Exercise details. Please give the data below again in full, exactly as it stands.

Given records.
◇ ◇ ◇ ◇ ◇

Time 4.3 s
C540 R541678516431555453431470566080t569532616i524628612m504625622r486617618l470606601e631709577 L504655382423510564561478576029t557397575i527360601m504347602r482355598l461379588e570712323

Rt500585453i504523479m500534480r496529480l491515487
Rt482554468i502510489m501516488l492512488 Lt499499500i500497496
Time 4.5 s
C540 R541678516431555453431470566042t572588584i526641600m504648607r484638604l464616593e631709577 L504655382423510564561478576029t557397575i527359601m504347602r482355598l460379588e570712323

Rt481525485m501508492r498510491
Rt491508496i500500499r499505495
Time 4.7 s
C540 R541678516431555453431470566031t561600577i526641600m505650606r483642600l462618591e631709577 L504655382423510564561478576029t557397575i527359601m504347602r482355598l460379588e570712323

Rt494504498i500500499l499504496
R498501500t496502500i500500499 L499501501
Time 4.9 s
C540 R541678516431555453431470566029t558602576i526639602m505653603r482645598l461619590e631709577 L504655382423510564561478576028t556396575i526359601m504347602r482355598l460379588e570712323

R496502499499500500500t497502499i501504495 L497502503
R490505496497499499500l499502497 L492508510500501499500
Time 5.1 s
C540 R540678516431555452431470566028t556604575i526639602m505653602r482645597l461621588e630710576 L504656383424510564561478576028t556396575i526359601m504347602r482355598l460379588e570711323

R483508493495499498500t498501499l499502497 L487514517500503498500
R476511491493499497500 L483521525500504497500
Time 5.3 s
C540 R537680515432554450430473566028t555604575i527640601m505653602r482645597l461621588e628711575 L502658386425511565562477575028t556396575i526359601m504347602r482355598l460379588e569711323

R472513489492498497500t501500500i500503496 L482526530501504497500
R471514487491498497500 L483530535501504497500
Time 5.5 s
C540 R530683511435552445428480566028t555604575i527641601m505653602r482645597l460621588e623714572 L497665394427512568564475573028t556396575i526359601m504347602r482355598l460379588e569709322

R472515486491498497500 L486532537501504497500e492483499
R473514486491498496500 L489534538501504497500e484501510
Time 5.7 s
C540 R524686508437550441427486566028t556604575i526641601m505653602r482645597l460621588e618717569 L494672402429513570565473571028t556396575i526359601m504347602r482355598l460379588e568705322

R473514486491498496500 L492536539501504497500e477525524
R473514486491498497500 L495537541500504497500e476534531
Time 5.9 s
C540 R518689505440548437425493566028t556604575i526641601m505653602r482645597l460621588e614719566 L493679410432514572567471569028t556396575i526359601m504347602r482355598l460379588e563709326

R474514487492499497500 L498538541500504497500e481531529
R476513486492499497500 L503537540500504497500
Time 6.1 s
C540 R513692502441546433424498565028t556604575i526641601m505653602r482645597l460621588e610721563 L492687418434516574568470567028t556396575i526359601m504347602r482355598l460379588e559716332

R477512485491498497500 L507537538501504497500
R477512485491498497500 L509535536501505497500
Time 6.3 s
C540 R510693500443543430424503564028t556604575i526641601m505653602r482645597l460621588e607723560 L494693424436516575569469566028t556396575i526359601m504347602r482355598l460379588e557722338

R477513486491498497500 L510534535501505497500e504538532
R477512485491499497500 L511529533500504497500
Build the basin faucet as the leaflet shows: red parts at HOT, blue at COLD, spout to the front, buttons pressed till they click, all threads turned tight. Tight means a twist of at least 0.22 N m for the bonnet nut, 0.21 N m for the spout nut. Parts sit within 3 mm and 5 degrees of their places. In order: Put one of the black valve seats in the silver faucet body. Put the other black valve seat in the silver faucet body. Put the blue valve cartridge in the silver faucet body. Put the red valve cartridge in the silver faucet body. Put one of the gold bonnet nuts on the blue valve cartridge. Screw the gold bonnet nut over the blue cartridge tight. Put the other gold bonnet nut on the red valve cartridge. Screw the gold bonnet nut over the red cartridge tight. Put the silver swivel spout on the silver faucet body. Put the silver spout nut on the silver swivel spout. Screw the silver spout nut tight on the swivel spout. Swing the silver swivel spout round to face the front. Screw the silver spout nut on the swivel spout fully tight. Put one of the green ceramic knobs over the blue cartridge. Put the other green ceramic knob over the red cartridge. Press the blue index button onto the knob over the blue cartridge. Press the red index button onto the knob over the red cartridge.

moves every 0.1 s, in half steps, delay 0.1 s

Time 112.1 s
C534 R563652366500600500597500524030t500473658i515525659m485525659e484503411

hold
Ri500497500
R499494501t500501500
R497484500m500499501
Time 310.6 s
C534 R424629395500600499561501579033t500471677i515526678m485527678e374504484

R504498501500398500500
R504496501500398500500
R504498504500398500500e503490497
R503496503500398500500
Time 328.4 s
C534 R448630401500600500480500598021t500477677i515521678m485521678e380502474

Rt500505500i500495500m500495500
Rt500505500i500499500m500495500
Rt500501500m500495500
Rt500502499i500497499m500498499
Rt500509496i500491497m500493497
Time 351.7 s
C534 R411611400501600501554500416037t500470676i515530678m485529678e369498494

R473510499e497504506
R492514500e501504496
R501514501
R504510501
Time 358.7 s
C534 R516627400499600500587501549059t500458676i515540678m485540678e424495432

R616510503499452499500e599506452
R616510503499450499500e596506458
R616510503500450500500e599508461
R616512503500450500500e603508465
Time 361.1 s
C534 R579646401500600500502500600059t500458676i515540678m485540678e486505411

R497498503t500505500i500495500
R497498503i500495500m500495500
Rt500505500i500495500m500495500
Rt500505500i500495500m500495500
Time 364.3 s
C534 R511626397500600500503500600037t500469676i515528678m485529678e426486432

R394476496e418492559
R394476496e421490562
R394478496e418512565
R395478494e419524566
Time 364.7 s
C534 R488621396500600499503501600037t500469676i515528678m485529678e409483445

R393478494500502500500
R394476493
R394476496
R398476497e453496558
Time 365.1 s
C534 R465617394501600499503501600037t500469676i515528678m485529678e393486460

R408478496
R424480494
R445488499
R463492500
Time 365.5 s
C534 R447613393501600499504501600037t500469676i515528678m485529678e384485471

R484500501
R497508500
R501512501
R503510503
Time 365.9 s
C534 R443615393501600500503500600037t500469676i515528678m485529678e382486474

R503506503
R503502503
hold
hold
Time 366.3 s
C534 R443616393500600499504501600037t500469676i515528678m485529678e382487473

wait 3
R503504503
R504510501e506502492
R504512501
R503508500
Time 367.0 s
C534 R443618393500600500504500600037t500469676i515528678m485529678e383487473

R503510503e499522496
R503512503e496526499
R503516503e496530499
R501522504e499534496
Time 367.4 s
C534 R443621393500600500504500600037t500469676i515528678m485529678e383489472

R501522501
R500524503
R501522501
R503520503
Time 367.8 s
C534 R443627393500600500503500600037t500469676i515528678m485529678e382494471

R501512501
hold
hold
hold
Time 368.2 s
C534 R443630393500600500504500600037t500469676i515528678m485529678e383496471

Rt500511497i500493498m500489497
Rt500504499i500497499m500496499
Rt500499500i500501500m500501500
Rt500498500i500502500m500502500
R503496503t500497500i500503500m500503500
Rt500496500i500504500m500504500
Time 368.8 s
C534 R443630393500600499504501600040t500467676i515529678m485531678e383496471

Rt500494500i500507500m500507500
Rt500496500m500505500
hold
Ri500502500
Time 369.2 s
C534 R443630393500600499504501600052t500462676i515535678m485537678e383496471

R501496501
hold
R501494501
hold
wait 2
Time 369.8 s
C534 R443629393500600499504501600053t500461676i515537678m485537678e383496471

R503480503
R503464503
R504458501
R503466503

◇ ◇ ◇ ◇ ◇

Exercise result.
Time 4.3 s
C540 R541678516431555453431470566080t569532616i524628612m504625622r486617618l470606601e631709577 L504655382423510564561478576029t557397575i527360601m504347602r482355598l461379588e570712323

Rt500585453i504523479m500534480r496529480l491515487
Rt482554468i502510489m501516488l492512488 Lt499499500i500497496
Time 4.5 s
C540 R541678516431555453431470566042t572588584i526641600m504648607r484638604l464616593e631709577 L504655382423510564561478576029t557397575i527359601m504347602r482355598l460379588e570712323

Rt481525485m501508492r498510491
Rt491508496i500500499r499505495
Time 4.7 s
C540 R541678516431555453431470566031t561600577i526641600m505650606r483642600l462618591e631709577 L504655382423510564561478576029t557397575i527359601m504347602r482355598l460379588e570712323

Rt494504498i500500499l499504496
R498501500t496502500i500500499 L499501501
Time 4.9 s
C540 R541678516431555453431470566029t558602576i526639602m505653603r482645598l461619590e631709577 L504655382423510564561478576028t556396575i526359601m504347602r482355598l460379588e570712323

R496502499499500500500t497502499i501504495 L497502503
R490505496497499499500l499502497 L492508510500501499500
Time 5.1 s
C540 R540678516431555452431470566028t556604575i526639602m505653602r482645597l461621588e630710576 L504656383424510564561478576028t556396575i526359601m504347602r482355598l460379588e570711323

R483508493495499498500t498501499l499502497 L487514517500503498500
R476511491493499497500 L483521525500504497500
Time 5.3 s
C540 R537680515432554450430473566028t555604575i527640601m505653602r482645597l461621588e628711575 L502658386425511565562477575028t556396575i526359601m504347602r482355598l460379588e569711323

R472513489492498497500t501500500i500503496 L482526530501504497500
R471514487491498497500 L483530535501504497500
Time 5.5 s
C540 R530683511435552445428480566028t555604575i527641601m505653602r482645597l460621588e623714572 L497665394427512568564475573028t556396575i526359601m504347602r482355598l460379588e569709322

R472515486491498497500 L486532537501504497500e492483499
R473514486491498496500 L489534538501504497500e484501510
Time 5.7 s
C540 R524686508437550441427486566028t556604575i526641601m505653602r482645597l460621588e618717569 L494672402429513570565473571028t556396575i526359601m504347602r482355598l460379588e568705322

R473514486491498496500 L492536539501504497500e477525524
R473514486491498497500 L495537541500504497500e476534531
Time 5.9 s
C540 R518689505440548437425493566028t556604575i526641601m505653602r482645597l460621588e614719566 L493679410432514572567471569028t556396575i526359601m504347602r482355598l460379588e563709326

R474514487492499497500 L498538541500504497500e481531529
R476513486492499497500 L503537540500504497500
Time 6.1 s
C540 R513692502441546433424498565028t556604575i526641601m505653602r482645597l460621588e610721563 L492687418434516574568470567028t556396575i526359601m504347602r482355598l460379588e559716332

R477512485491498497500 L507537538501504497500
R477512485491498497500 L509535536501505497500
Time 6.3 s
C540 R510693500443543430424503564028t556604575i526641601m505653602r482645597l460621588e607723560 L494693424436516575569469566028t556396575i526359601m504347602r482355598l460379588e557722338

R477513486491498497500 L510534535501505497500e504538532
R477512485491499497500 L511529533500504497500
Build the basin faucet as the leaflet shows: red parts at HOT, blue at COLD, spout to the front, buttons pressed till they click, all threads turned tight. Tight means a twist of at least 0.22 N m for the bonnet nut, 0.21 N m for the spout nut. Parts sit within 3 mm and 5 degrees of their places. In order: Put one of the black valve seats in the silver faucet body. Put the other black valve seat in the silver faucet body. Put the blue valve cartridge in the silver faucet body. Put the red valve cartridge in the silver faucet body. Put one of the gold bonnet nuts on the blue valve cartridge. Screw the gold bonnet nut over the blue cartridge tight. Put the other gold bonnet nut on the red valve cartridge. Screw the gold bonnet nut over the red cartridge tight. Put the silver swivel spout on the silver faucet body. Put the silver spout nut on the silver swivel spout. Screw the silver spout nut tight on the swivel spout. Swing the silver swivel spout round to face the front. Screw the silver spout nut on the swivel spout fully tight. Put one of the green ceramic knobs over the blue cartridge. Put the other green ceramic knob over the red cartridge. Press the blue index button onto the knob over the blue cartridge. Press the red index button onto the knob over the red cartridge.

moves every 0.1 s, in half steps, delay 0.1 s

Time 112.1 s
C534 R563652366500600500597500524030t500473658i515525659m485525659e484503411

hold
Ri500497500
R499494501t500501500
R497484500m500499501
Time 310.6 s
C534 R424629395500600499561501579033t500471677i515526678m485527678e374504484

R504498501500398500500
R504496501500398500500
R504498504500398500500e503490497
R503496503500398500500
Time 328.4 s
C534 R448630401500600500480500598021t500477677i515521678m485521678e380502474

Rt500505500i500495500m500495500
Rt500505500i500499500m500495500
Rt500501500m500495500
Rt500502499i500497499m500498499
Rt500509496i500491497m500493497
Time 351.7 s
C534 R411611400501600501554500416037t500470676i515530678m485529678e369498494

R473510499e497504506
R492514500e501504496
R501514501
R504510501
Time 358.7 s
C534 R516627400499600500587501549059t500458676i515540678m485540678e424495432

R616510503499452499500e599506452
R616510503499450499500e596506458
R616510503500450500500e599508461
R616512503500450500500e603508465
Time 361.1 s
C534 R579646401500600500502500600059t500458676i515540678m485540678e486505411

R497498503t500505500i500495500
R497498503i500495500m500495500
Rt500505500i500495500m500495500
Rt500505500i500495500m500495500
Time 364.3 s
C534 R511626397500600500503500600037t500469676i515528678m485529678e426486432

R394476496e418492559
R394476496e421490562
R394478496e418512565
R395478494e419524566
Time 364.7 s
C534 R488621396500600499503501600037t500469676i515528678m485529678e409483445

R393478494500502500500
R394476493
R394476496
R398476497e453496558
Time 365.1 s
C534 R465617394501600499503501600037t500469676i515528678m485529678e393486460

R408478496
R424480494
R445488499
R463492500
Time 365.5 s
C534 R447613393501600499504501600037t500469676i515528678m485529678e384485471

R484500501
R497508500
R501512501
R503510503
Time 365.9 s
C534 R443615393501600500503500600037t500469676i515528678m485529678e382486474

R503506503
R503502503
hold
hold
Time 366.3 s
C534 R443616393500600499504501600037t500469676i515528678m485529678e382487473

wait 3
R503504503
R504510501e506502492
R504512501
R503508500
Time 367.0 s
C534 R443618393500600500504500600037t500469676i515528678m485529678e383487473

R503510503e499522496
R503512503e496526499
R503516503e496530499
R501522504e499534496
Time 367.4 s
C534 R443621393500600500504500600037t500469676i515528678m485529678e383489472

R501522501
R500524503
R501522501
R503520503
Time 367.8 s
C534 R443627393500600500503500600037t500469676i515528678m485529678e382494471

R501512501
hold
hold
hold
Time 368.2 s
C534 R443630393500600500504500600037t500469676i515528678m485529678e383496471

Rt500511497i500493498m500489497
Rt500504499i500497499m500496499
Rt500499500i500501500m500501500
Rt500498500i500502500m500502500
R503496503t500497500i500503500m500503500
Rt500496500i500504500m500504500
Time 368.8 s
C534 R443630393500600499504501600040t500467676i515529678m485531678e383496471

Rt500494500i500507500m500507500
Rt500496500m500505500
hold
Ri500502500
Time 369.2 s
C534 R443630393500600499504501600052t500462676i515535678m485537678e383496471

R501496501
hold
R501494501
hold
wait 2
Time 369.8 s
C534 R443629393500600499504501600053t500461676i515537678m485537678e383496471

R503480503
R503464503
R504458501
R503466503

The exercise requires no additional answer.